Authors: Kim Stanley Robinson
Ocurría lo mismo en las demás pruebas: todos eran altos, delgados y musculosos... La nueva especie, pensó Maya sintiéndose pequeña, débil y vieja.
Homo martial
. Afortunadamente tenía un buen esqueleto y seguía conservando su porte, pues de otro modo la habría avergonzado caminar entre aquellas criaturas. De pie, ajena a su propia gracia desafiante, miró a la lanzadora de la que les había hablado Sax girar sobre sí misma con una progresiva aceleración que proyectó el disco como una máquina de tiro al plato.
—¡Ciento ochenta metros! —exclamó Michel—. ¡Vaya marca!

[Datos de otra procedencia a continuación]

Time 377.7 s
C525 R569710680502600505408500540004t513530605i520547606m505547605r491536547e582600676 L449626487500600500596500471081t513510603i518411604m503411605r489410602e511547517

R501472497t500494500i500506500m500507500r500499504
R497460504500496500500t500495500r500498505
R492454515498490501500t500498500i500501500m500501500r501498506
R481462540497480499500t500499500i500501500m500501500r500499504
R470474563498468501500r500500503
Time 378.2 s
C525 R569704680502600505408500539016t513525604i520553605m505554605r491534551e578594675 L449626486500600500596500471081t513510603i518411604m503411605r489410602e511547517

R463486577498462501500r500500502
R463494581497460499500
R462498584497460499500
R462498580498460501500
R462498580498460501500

Y en efecto la mujer parecía complacida. Los deportistas, después del esfuerzo, paseaban intentando relajarse, haciendo estiramientos musculares o bromeando entre ellos. No había jueces ni tabla de puntuación, sólo algunos colaboradores como Sax. La gente procuraba asistir a todas las pruebas. Las carreras empezaban con un disparo, los tiempos se tomaban manualmente y se anotaban en una pantalla. Los lanzadores de peso también en Marte parecían pesados y torpes. Las jabalinas volaban hasta el infinito. En el salto de altura, para sorpresa de Maya y Michel, no se sobrepasaban los cuatro metros, y en el de longitud se alcanzaban los veinte, un espectáculo asombroso en el que los atletas agitaban los miembros durante un largo salto que duraba cuatro o cinco segundos.
Al caer la tarde llegaban las pruebas de velocidad, que como todas las demás eran mixtas.
—Me pregunto si el dimorfismo sexual se ha reducido en esta gente—comentó Michel mientras miraba a un grupo haciendo ejercicios de calentamiento—. La determinación de la vida en razón del sexo no existe para ellos: hacen el mismo trabajo, las mujeres sólo tienen un hijo, o ninguno, hacen los mismos deportes, trabajan los mismos músculos...
Maya creía firmemente en la realidad de la nueva especie, pero ante esa perspectiva bufó:
—Entonces ¿por qué siempre miras a las mujeres? Michel sonrió.
—Oh, yo sí veo la diferencia, pero pertenezco a la vieja especie. Sólo me pregunto si ellos la ven.
Maya soltó una carcajada.
—Vamos, Michel, mira allí y allí —Señaló.— Proporciones, caras...
—Sí, sí. Pero aún así no son como la Bardot y Atlas, si entiendes lo que quiero decir.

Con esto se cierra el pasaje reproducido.